Transportation, of course, is a major source of pollution, carbon and frustration (30 percent of urban driving is spent looking for parking spaces). Seattle trolled resident for ideas and held a hackathon that produced 14 prototype solutions, including a team from Microsoft who bike to work: they developed a machine learning program that predicts the availability of space on bike racks attached to city buses, “an incredibly clever solution,” Mattmiller said.
In Chicago, Pete Beckman, co-director, Northwestern Argonne Institute of Science and Engineering, Argonne National Laboratory, helped develop sensors placed throughout the city in its Array of Things project. He said that while most sensors used by cities are big, expensive and sparse, Beckman said the project managers wanted to “blanket the city with sensors,” which would collect a broad variety of data and also have significant computational power – a “programmable sensor” that doesn’t just report data but one for which you can write programs to run in the device. They also wanted it to be attractive, so students at the Art Institute of Chicago were recruited to help design the enclosure.

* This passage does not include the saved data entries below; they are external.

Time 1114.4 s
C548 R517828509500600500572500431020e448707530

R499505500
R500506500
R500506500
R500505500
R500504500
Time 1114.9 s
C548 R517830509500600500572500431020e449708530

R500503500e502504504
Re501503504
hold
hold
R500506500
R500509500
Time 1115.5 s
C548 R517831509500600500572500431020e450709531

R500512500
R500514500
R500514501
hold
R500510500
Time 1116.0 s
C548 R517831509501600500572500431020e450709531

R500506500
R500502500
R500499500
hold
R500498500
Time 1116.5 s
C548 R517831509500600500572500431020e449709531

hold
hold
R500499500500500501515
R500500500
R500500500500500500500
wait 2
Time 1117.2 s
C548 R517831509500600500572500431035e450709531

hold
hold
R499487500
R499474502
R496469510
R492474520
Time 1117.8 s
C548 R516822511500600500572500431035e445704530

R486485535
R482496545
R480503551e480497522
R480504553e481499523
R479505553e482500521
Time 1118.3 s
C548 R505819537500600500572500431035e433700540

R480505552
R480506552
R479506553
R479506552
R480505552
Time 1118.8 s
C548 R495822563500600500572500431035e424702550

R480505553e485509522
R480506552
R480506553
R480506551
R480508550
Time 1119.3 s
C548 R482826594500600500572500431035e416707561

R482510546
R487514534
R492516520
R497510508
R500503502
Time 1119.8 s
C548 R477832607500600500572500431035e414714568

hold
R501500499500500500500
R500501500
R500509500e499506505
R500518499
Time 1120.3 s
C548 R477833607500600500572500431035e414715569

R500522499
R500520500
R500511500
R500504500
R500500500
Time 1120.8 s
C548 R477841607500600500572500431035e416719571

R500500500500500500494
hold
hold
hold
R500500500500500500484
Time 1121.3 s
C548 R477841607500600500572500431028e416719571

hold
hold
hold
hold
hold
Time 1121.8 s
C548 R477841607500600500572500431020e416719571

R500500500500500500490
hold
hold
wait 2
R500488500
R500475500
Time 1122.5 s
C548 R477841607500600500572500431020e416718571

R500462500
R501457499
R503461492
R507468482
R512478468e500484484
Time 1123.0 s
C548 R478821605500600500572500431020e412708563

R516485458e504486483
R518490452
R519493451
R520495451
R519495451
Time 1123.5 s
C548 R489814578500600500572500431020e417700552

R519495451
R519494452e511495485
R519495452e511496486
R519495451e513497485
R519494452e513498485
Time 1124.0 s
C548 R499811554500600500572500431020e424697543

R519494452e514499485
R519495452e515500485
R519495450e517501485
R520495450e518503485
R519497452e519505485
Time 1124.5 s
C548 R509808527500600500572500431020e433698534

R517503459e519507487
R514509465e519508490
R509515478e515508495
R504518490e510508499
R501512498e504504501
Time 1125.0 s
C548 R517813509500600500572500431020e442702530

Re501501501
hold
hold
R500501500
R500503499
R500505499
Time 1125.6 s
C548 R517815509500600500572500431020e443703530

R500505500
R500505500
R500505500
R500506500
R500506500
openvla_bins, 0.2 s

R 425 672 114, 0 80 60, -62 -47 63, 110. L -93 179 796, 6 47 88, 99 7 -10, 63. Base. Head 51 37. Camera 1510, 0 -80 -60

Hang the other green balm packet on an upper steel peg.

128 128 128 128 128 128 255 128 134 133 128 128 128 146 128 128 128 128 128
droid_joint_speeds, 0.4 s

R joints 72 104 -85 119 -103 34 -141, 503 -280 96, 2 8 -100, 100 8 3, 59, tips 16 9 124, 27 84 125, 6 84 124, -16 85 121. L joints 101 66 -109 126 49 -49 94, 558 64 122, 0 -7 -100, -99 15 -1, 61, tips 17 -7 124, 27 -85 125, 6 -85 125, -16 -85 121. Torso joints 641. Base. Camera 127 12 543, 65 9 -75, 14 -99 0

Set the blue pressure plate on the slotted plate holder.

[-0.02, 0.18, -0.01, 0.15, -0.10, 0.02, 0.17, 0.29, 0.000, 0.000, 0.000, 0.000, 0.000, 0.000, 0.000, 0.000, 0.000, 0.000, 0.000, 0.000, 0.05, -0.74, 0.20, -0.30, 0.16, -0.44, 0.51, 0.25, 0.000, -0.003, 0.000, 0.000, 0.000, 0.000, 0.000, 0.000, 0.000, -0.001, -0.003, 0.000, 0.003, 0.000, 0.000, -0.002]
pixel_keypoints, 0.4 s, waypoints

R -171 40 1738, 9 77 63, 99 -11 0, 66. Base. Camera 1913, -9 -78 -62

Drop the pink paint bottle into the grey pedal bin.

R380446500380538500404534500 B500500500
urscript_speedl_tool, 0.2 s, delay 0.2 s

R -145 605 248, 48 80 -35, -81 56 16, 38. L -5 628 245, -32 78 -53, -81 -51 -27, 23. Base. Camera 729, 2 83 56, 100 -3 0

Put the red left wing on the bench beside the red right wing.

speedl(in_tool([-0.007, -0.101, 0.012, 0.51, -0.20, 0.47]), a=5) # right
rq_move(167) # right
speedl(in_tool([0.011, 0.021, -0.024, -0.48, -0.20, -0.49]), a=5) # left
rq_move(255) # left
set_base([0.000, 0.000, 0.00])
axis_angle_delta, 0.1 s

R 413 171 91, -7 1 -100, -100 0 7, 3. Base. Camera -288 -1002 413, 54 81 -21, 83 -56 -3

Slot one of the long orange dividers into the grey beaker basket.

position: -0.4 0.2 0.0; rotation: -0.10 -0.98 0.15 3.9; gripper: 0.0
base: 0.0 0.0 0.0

“This becomes a high performance computing problem,” Beckman said. “Why do you need to run programs at the edge? Why run parallel computing out there? Because the amount of data we want to analyze would swamp any network. The ability to have 4K cameras, to have hyperspectral imaging, to have audio, all that (data) can’t be sent back to the data center for processing, it has to be processed right there in a small, parallel supercomputer. Whether it’s Open CV (Open Source Computer Vision Library), Caffe or other deep learning framework like Tensorflow, we have to run the computation out at the edge.”
One scenario outlined was of a sensor detecting an out-of-control vehicle approaching a busy intersection; the sensor picks up on the impending danger and delays the pedestrian “WALK” sign and turns all the traffic lights in the intersection red. These are calculations that require HPC-class computing at the street corner.
Chicago is using its Array of Things sensors in other critical roles, such as real time flood monitoring, for tracking pedestrian, bicycle, car and truck traffic and predictively model accidents
“The questions for us in the parallel computing world,” Beckman said, “are how do we take that structure on our supercomputers and scale it in a way so we have a virtuous loop to do training of large-scale data on the supercomputer and create models that are inference-based, that are quick and fast, that can be pushed out to parallel hardware accelerated out on the edge? The Array of Things project is working on that now.”